In Tanzania I saw Masai children covered with flies, especially around their noses, eyes, and mouths, and they made no effort to brush off the insects, so used to their presence they had become. I slept under a mosquito netting and enjoyed a home with screens on the windows and on the doors. And still we had cans of bug spray and fly swatters.
There was more. That good road to Tanga, the second largest town in Tanzania at the time, which passed through Korogwe, made it possible to go to stores from time to time where we could buy some of the foods we would have considered staples in the US.
In Korogwe we enjoyed an abundant supply of water, no small feature in itself, but the water also made growing fruits and vegetables possible year round whereas in southern Tanzania, the dry season was very dry. People might find the only vegetable in their markets for months was cabbage.
I could go on. But the point isn’t to make a case for how poor Tanzania was or how much better Korogwe was than other parts of the country. The fact is, I could repeat a similar list for Guatemala where I spent three years or for Mexico where I spent a summer or for Greece, Italy, the Netherlands, even England and Japan where I’ve spent some short amount of time.

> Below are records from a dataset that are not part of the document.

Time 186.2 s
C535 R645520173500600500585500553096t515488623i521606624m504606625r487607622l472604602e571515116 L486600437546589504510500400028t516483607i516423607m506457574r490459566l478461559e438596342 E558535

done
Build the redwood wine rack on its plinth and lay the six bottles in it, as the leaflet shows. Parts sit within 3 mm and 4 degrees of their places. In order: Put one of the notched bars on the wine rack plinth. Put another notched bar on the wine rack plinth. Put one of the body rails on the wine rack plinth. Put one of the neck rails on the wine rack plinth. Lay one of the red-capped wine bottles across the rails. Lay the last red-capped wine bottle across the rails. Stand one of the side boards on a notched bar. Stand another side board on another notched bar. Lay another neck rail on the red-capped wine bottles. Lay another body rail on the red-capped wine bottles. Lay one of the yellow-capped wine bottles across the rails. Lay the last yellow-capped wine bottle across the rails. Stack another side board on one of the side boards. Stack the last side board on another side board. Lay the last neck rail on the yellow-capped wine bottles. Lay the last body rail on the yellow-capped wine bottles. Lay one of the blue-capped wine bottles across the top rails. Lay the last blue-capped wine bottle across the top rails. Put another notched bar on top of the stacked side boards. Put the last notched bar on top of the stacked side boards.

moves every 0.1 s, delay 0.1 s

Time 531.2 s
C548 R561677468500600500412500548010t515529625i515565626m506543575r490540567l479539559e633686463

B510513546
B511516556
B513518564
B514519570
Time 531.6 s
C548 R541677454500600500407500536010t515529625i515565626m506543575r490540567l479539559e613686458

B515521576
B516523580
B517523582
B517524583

I could repeat the list for places here in the US, too.
But up until I was seventeen and spent that year in Tanzania, I didn’t realize I enjoyed abundance. I wore hand-me-down clothes and never owned a bike, though I wanted one desperately. My family drove used cars and bought furniture at Goodwill. We weren’t rich, but we had an abundance.
I think true thankfulness might not be possible until you realize what abundance you have. How many of us are thankful for our health . . . until we get sick? Or for our friends until they move away. Or for our jobs until we lose them.
Not having and then having, or having and then not having provides the contrast that wakes us up to abundance. Seeing others not have when we have can do the same thing. Or it can create a defensive, hording mentality—I never want to be without, like those people—in the same way that seeing others have when we do not, can create envy and greed.
All this to say, in our abundance, however great or small that may be, we have the opportunity to thank God for what He has given. Think about what Habakkuk said:
Though the fig tree should not blossom
And there be no fruit on the vines,
Though the yield of the olive should fail
And the fields produce no food,
Though the flock should be cut off from the fold
And there be no cattle in the stalls,
Yet I will exult in the LORD,
I will rejoice in the God of my salvation. (3:17-18, emphasis added)
Even in want, there’s cause to exult in God. He remains the source of salvation, and that is God’s lavish provision for sinners who did not deserve His grace and mercy.
Thanks, and praise, and rejoicing are always the right response to God.
It certainly makes sense. If He is great, and He is, and if He is good, and He is, then why wouldn’t I give Him thanks?